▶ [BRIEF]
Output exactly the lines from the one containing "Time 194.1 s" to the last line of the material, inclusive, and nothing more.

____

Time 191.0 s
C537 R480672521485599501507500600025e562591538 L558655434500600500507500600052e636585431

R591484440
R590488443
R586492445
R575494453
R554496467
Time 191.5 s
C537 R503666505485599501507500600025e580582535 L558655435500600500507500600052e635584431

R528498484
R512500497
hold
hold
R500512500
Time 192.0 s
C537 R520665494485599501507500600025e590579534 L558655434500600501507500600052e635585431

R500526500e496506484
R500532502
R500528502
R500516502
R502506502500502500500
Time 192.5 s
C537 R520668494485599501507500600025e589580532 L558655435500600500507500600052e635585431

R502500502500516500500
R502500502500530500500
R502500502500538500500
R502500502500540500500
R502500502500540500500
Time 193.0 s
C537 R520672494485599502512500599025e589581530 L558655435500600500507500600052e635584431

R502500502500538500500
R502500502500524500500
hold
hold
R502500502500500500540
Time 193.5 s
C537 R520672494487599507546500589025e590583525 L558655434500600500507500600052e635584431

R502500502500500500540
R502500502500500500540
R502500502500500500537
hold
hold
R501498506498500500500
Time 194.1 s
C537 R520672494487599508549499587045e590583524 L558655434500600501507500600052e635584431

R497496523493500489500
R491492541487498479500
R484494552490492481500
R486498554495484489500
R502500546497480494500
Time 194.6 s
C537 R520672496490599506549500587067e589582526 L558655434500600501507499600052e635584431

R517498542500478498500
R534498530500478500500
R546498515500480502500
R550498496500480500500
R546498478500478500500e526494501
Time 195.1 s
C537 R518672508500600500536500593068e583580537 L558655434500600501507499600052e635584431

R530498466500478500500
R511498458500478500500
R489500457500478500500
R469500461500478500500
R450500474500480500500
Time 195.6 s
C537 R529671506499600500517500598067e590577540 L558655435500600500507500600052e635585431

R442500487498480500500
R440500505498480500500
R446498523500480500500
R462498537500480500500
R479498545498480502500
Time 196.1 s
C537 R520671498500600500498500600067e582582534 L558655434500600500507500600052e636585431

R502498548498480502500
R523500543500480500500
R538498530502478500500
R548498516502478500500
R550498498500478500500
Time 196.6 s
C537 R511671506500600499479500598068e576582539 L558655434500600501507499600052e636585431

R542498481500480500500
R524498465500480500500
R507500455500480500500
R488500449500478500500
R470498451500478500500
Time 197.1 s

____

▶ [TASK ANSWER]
Time 194.1 s
C537 R520672494487599508549499587045e590583524 L558655434500600501507500600052e635584431

R497496523493500489500
R491492541487498479500
R484494552490492481500
R486498554495484489500
R502500546497480494500
Time 194.6 s
C537 R520672496490599506549500587067e589582526 L558655434500600501507499600052e635584431

R517498542500478498500
R534498530500478500500
R546498515500480502500
R550498496500480500500
R546498478500478500500e526494501
Time 195.1 s
C537 R518672508500600500536500593068e583580537 L558655434500600501507499600052e635584431

R530498466500478500500
R511498458500478500500
R489500457500478500500
R469500461500478500500
R450500474500480500500
Time 195.6 s
C537 R529671506499600500517500598067e590577540 L558655435500600500507500600052e635585431

R442500487498480500500
R440500505498480500500
R446498523500480500500
R462498537500480500500
R479498545498480502500
Time 196.1 s
C537 R520671498500600500498500600067e582582534 L558655434500600500507500600052e636585431

R502498548498480502500
R523500543500480500500
R538498530502478500500
R548498516502478500500
R550498498500478500500
Time 196.6 s
C537 R511671506500600499479500598068e576582539 L558655434500600501507499600052e636585431

R542498481500480500500
R524498465500480500500
R507500455500480500500
R488500449500478500500
R470498451500478500500
Time 197.1 s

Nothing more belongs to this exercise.